If the list is empty, "contents" is assumed.

trecFieldsToIndex
-- Similar to warcFieldsToIndex, but for TREC text and web
documents.

memory -- The amount of memory (in MiB) to use for the indexing.
Defaults to 4096.

Retrieval only options:

searchField -- The field to search. Defaults to "contents".

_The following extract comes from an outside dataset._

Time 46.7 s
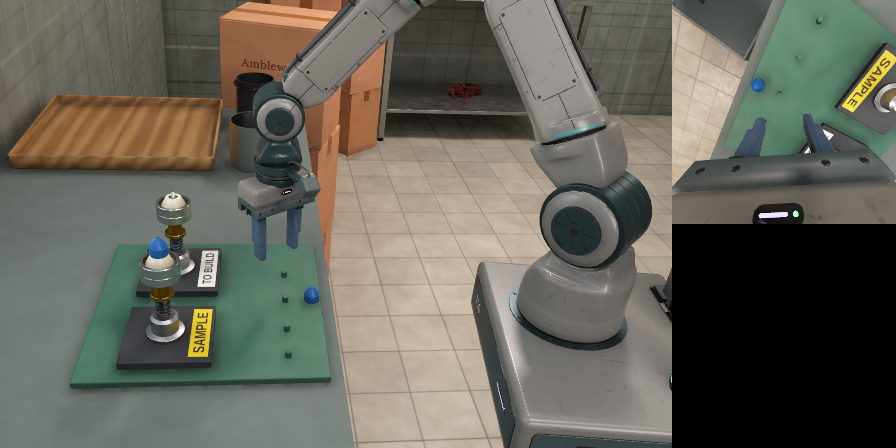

similarity -- The retrieval model to use. See NOTES.txt for a full
listing of available retrieval models.

queryFile -- The path to the file containing all the queries to run in
batch search. See RETRIEVAL above for a description of
the format of this file.

returnedResultCount
-- Defaults to 1000. Set this to the maximum number of
documents that should be returned for a query.

includeSnippets
-- Default is false. If true, snippets will be included
with results. In order to use this, the index must have
been indexed with the storeFields option set to true.

maxSnippetFragments
-- The number of sentence fragments to include in the snippets.
Defaults to 4.

----------------------------------------------------------------------
EXAMPLES

The examples/ directory contains an example setup, including:

corpus/ -- A directory containing two simple example documents,
one each in the TREC and WARC formats.
queries.txt -- An example query file.
settings.hjson -- A settings file for indexing and retrieval.
stop.txt -- An example stop file (don't use this for anything real;
it only contains three stop words).

To index the example, do:

cd example
java -cp "../lib/*" IndexTREC -settings settings.hjson

This will create a directory called index/, which contains the Lucene index. If
you would like to see statistics about the index, check out the CLue command
line tool on GitHub (https://github.com/javasoze/clue).

To run the example retrieval, do the following from the example directory:

java -cp "../lib/*" BatchSearch -settings settings.hjson

Try playing with the values in the settings file, or overriding values on the
command line to see how things work.